而此時的御守奈香,竟已能與史蒂芬打得有來有回,不落下風。
旁觀的王長峰看得目瞪口呆,忍不住驚嘆:“這丫頭,戰斗力提升的速度也太快了吧!簡直匪夷所思!”
他暗自思忖,就算自已壓制修為,親自為御守奈香喂招,充當對練,她也絕無可能在如此短的時間內取得這般驚人的進步。
王長峰所不知道的是,對御守奈香而言,一個與她同境界的血族對手,正是最完美的試煉對象。
這就好比一只老虎去訓練一只貓,雖然也能有所成效,但終究因物種差異而效果有限。
而若讓一只蝙蝠去給一只貓當陪練,卻能事半功倍。
因為貓在此過程中錘煉的不是單純的戰斗技巧,而是深植于本能的狩獵藝術。
“轟隆隆!”一聲震耳欲聾的巨響猛然炸開,氣象觀測大樓的墻體應聲崩裂,碎石與鋼筋碎片四散飛濺。

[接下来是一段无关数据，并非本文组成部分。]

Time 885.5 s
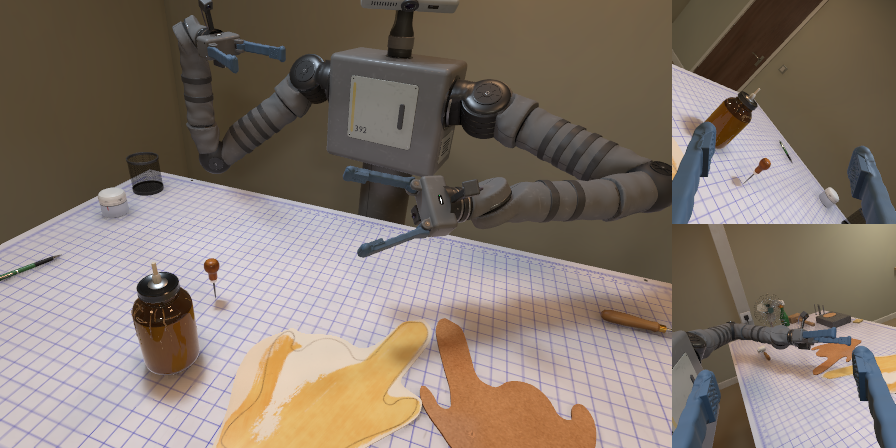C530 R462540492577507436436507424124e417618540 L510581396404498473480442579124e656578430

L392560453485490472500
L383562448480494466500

狼狽不堪的史蒂芬如炮彈般狠狠撞穿墻壁,砸出了一個觸目驚心的巨大窟窿。
煙塵彌漫,斷磚碎瓦漫天揚起,在一片灰蒙之中,御守奈香眼神凜冽如刀,從煙塵之中沖了出來。
她的妖刀村正早已歸鞘,寒光盡斂。
顯然,在她眼中,以利刃相向,未免太過欺負眼前這個對手。
她的嘴角甚至揚起一抹若有似無的笑意。
很明顯,她并不想太快結束這場戰斗,史蒂芬對她而言,恰似一塊難得的上好磨刀石。
她需要借助史蒂芬,磨礪自已的戰技,盡快讓自已能駕馭暴漲的實力。
史蒂芬面容扭曲,眼中怒火與屈辱交織,幾乎是從牙縫中擠出一句低吼:“你……欺人太甚!”

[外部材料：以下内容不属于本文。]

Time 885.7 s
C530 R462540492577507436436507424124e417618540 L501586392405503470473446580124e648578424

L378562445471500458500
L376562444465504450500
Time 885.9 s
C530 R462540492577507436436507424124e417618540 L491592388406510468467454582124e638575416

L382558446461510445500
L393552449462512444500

他猛然站穩身形,身上被妖刀村正斬出的傷口驟然迸裂,鮮血如泉涌出。
“是你逼我的……!”他聲音嘶啞,帶著一種近乎瘋狂的決絕:“我就算死……也要拉你一起下地獄!”
隨著他咆哮聲落,一股令人窒息的猩紅氣息自他體內爆發。
“猩紅領域,給我開!”
這一招,是唯有血族公爵才能施展的禁忌戰技。
是以自毀鮮血為代價,爆裂形成一片濃郁不散的血色霧海。
在這片猩紅籠罩的領域中,血族的力量、速度、殺傷力將呈指數級暴漲。
用這種類似自殘的戰技,代價同樣慘烈。
當血霧消散之后,施展者必將元氣大傷,甚至境界跌落。
史蒂芬原本絕不打算動用這一招。
他心知肚明,敵人不止御守奈香一人,還有始終冷眼旁觀的王長峰虎視在側。
他原計劃重創奈香后立即遠遁。
可御守奈香愈戰愈強,刀勢如潮,根本是將他當作試煉的棋子。
再拖下去,他唯有死路一條。
所以他才會拼命一搏。
此刻,猩紅血霧急速擴散,覆蓋范圍竟達半個足球場之廣。
霧氣凝實如漿,連山風都無法吹動一絲一毫。
濃重的血腥氣味沖天而起,幾乎令人窒息。
不遠處的綰綰頓時捂住口鼻,胃里一陣翻涌:“嘔……這什么味道,太惡心了!”
僅是稍稍吸入一絲血霧氣息,她就已頭暈目眩,有種想吐的感覺。